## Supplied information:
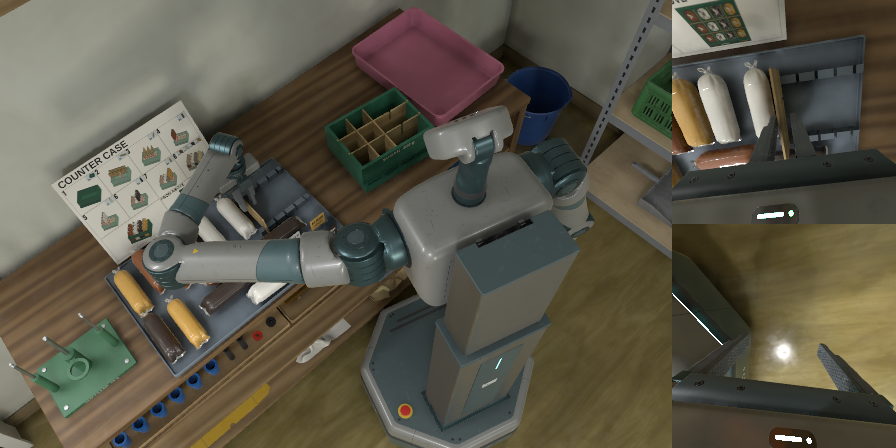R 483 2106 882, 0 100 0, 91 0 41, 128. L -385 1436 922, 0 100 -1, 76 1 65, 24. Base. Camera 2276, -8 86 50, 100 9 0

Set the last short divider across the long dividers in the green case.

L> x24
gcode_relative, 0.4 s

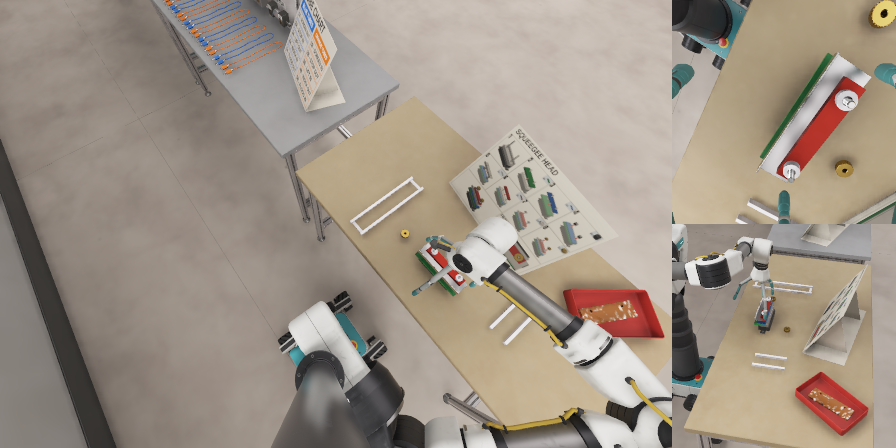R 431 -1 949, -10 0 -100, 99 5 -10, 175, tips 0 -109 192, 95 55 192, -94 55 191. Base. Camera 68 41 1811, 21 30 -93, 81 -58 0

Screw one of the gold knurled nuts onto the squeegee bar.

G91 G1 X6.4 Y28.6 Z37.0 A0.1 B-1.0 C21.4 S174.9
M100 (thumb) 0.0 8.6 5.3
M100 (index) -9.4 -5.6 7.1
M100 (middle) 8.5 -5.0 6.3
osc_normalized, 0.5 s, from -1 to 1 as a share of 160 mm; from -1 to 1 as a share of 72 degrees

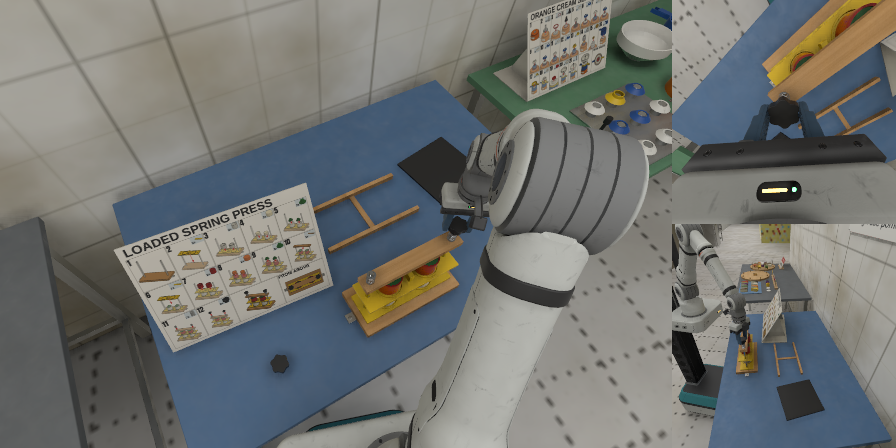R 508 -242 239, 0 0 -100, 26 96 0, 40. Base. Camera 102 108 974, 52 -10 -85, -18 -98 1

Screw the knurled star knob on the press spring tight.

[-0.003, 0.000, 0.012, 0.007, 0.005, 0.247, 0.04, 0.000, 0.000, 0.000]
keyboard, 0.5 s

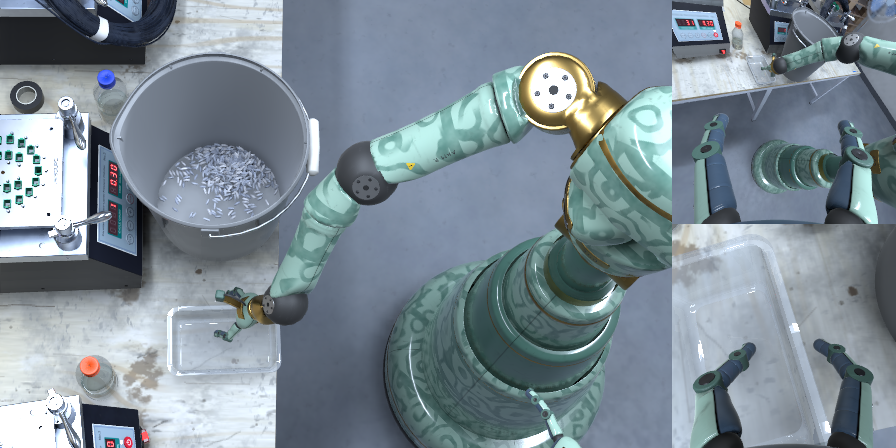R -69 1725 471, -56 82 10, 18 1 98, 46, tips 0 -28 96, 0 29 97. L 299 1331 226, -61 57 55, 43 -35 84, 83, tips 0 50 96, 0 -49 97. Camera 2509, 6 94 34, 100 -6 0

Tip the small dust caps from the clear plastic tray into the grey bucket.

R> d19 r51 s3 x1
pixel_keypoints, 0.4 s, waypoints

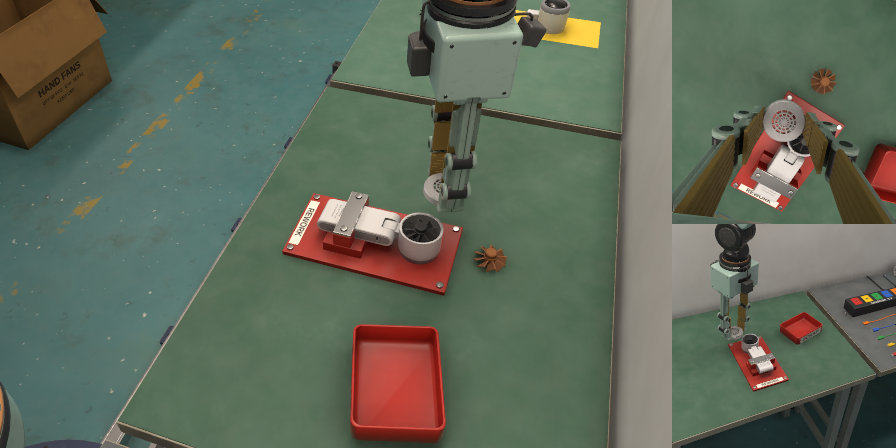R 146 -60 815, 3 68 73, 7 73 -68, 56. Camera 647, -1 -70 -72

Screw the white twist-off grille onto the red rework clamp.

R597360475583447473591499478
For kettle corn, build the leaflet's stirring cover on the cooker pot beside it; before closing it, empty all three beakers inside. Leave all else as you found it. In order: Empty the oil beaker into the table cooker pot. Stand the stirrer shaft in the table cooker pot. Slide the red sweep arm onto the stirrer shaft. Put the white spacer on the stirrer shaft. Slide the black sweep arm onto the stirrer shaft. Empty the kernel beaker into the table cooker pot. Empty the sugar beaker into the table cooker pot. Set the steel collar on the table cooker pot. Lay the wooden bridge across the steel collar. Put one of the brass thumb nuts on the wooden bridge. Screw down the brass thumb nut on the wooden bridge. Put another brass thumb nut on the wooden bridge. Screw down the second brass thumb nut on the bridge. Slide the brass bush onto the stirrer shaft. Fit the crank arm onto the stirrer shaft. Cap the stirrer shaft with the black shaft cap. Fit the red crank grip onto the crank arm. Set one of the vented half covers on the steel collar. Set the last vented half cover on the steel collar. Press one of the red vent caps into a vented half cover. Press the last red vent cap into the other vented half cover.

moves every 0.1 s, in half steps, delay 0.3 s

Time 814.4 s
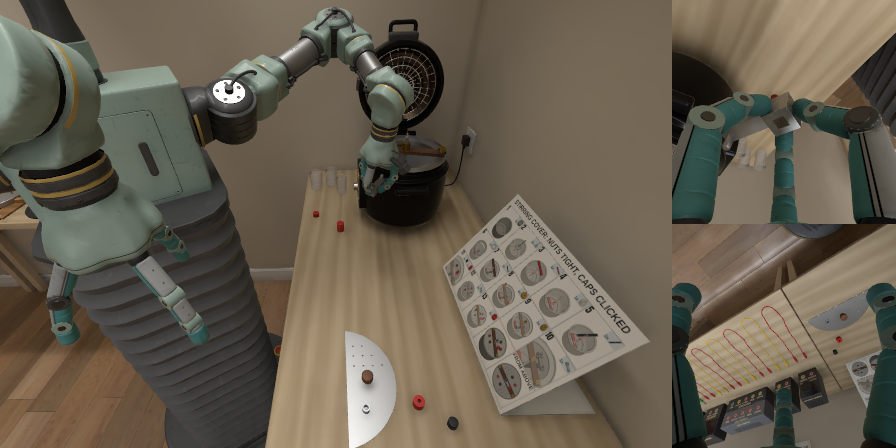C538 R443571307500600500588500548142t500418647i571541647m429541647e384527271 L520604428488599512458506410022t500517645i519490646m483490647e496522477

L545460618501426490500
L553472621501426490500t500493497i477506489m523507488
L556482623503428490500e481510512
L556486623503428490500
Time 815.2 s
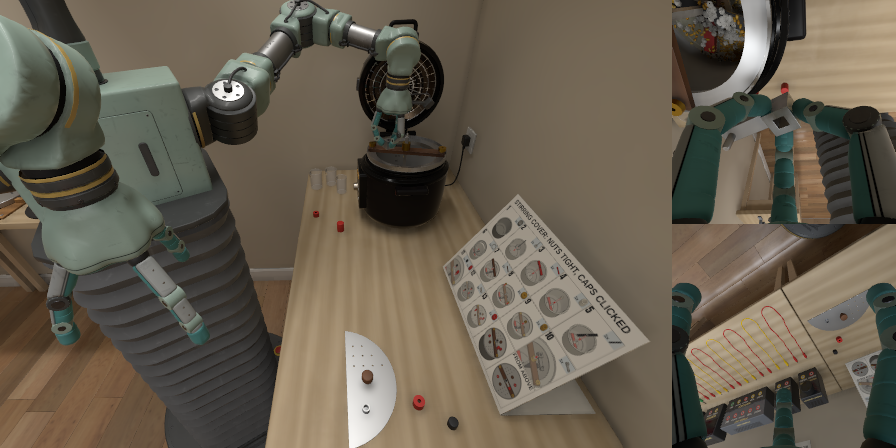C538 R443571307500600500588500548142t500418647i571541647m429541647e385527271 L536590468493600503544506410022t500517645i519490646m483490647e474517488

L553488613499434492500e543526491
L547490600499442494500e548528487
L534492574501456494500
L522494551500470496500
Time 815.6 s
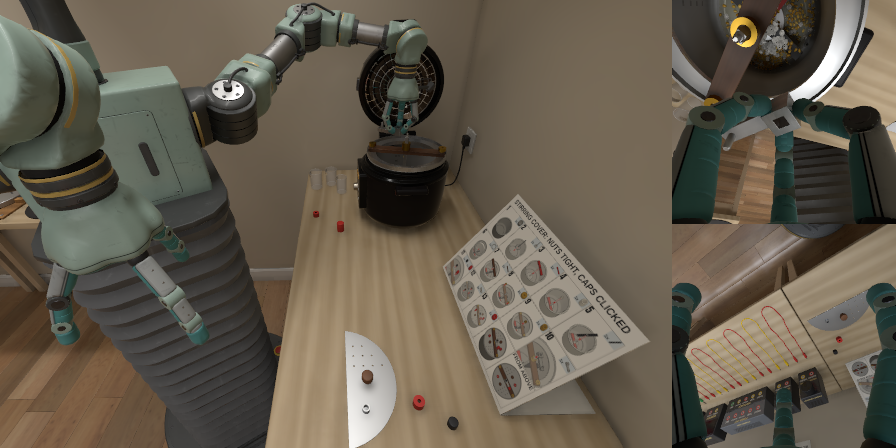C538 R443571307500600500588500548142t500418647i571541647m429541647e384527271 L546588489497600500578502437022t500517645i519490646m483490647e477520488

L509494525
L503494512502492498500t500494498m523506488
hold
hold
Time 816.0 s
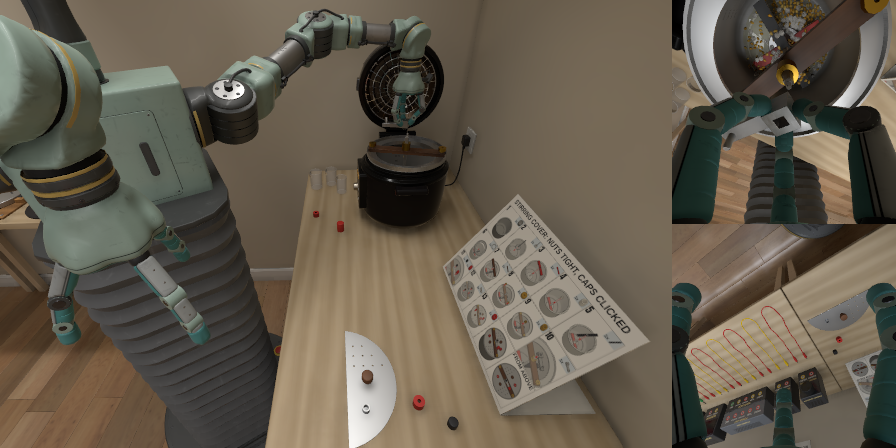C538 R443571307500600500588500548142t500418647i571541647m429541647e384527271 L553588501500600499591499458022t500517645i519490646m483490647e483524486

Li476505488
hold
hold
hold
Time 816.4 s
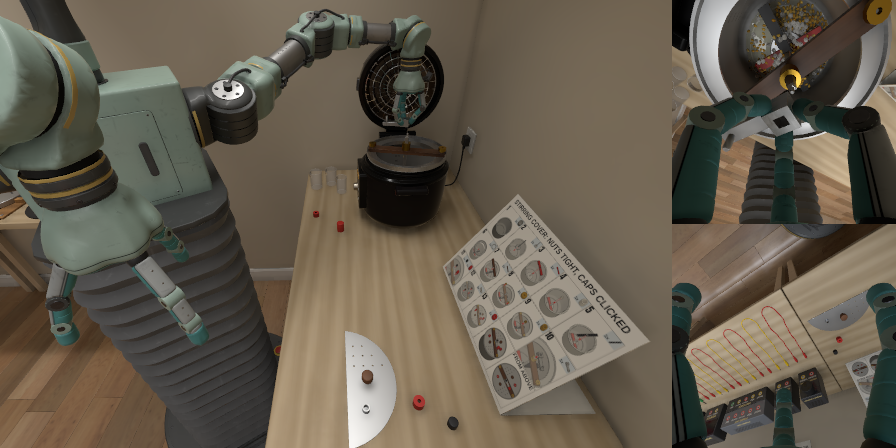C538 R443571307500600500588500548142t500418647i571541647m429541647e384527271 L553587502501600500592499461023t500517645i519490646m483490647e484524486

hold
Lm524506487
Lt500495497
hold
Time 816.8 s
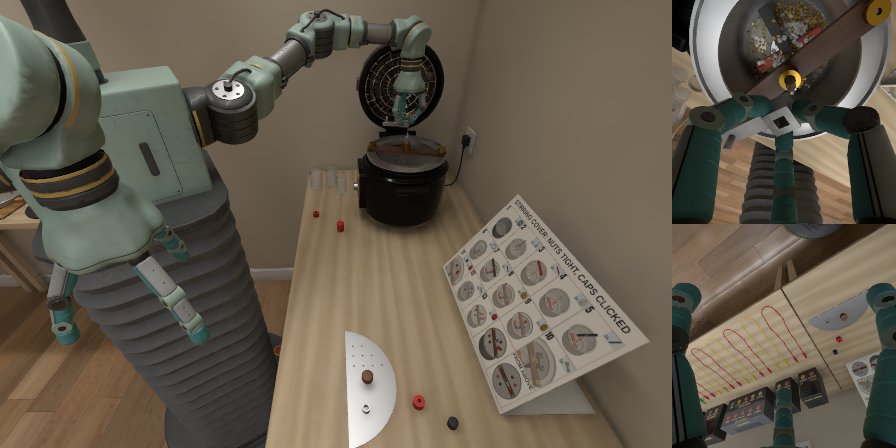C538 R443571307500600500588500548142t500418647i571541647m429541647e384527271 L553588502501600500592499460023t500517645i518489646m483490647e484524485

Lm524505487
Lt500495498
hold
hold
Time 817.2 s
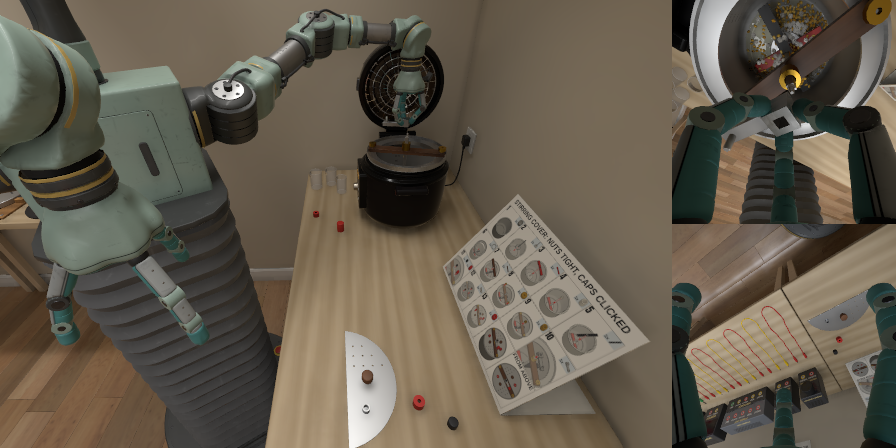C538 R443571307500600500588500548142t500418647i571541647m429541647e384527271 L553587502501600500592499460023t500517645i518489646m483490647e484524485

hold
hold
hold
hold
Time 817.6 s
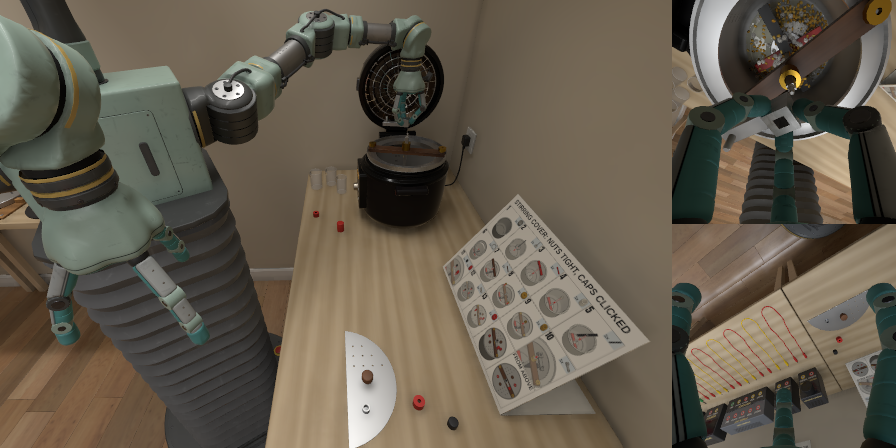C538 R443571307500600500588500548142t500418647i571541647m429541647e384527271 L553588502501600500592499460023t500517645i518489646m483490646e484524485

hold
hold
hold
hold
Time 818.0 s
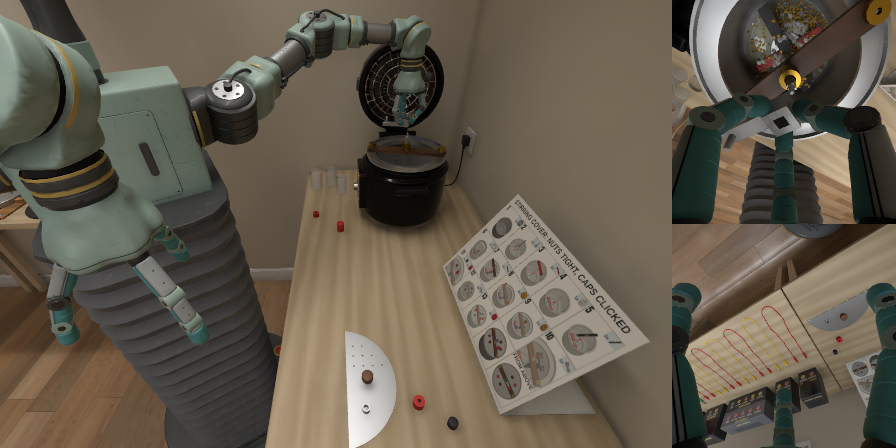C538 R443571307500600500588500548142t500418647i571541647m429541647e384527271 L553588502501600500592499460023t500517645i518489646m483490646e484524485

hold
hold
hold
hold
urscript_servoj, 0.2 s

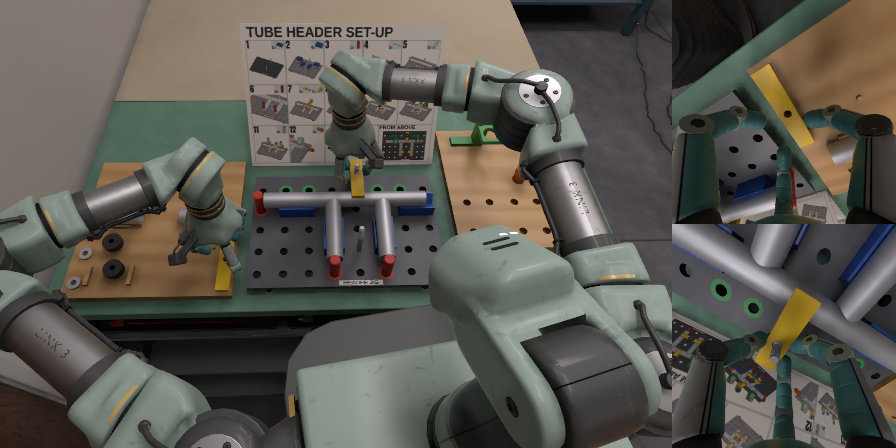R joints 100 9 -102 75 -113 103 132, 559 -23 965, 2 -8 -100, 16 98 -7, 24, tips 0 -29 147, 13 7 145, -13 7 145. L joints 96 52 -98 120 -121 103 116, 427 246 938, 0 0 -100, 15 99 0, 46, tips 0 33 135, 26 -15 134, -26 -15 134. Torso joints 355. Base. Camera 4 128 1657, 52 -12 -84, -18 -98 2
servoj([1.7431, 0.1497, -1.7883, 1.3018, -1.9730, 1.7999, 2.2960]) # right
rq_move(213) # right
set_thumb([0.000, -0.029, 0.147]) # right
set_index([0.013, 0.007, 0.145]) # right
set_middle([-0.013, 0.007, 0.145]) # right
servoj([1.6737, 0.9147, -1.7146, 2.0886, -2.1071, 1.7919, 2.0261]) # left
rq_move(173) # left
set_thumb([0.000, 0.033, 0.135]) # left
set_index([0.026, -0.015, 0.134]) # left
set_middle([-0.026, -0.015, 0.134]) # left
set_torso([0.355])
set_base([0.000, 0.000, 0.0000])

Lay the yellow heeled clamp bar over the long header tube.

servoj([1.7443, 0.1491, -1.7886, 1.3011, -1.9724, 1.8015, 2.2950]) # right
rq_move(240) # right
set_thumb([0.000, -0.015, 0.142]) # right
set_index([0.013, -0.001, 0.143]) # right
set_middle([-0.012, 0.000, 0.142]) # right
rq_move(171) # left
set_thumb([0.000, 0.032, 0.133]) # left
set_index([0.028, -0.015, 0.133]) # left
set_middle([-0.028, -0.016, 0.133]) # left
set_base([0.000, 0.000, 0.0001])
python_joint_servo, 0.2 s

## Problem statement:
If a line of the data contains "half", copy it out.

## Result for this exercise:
For kettle corn, build the leaflet's stirring cover on the cooker pot beside it; before closing it, empty all three beakers inside. Leave all else as you found it. In order: Empty the oil beaker into the table cooker pot. Stand the stirrer shaft in the table cooker pot. Slide the red sweep arm onto the stirrer shaft. Put the white spacer on the stirrer shaft. Slide the black sweep arm onto the stirrer shaft. Empty the kernel beaker into the table cooker pot. Empty the sugar beaker into the table cooker pot. Set the steel collar on the table cooker pot. Lay the wooden bridge across the steel collar. Put one of the brass thumb nuts on the wooden bridge. Screw down the brass thumb nut on the wooden bridge. Put another brass thumb nut on the wooden bridge. Screw down the second brass thumb nut on the bridge. Slide the brass bush onto the stirrer shaft. Fit the crank arm onto the stirrer shaft. Cap the stirrer shaft with the black shaft cap. Fit the red crank grip onto the crank arm. Set one of the vented half covers on the steel collar. Set the last vented half cover on the steel collar. Press one of the red vent caps into a vented half cover. Press the last red vent cap into the other vented half cover.
moves every 0.1 s, in half steps, delay 0.3 s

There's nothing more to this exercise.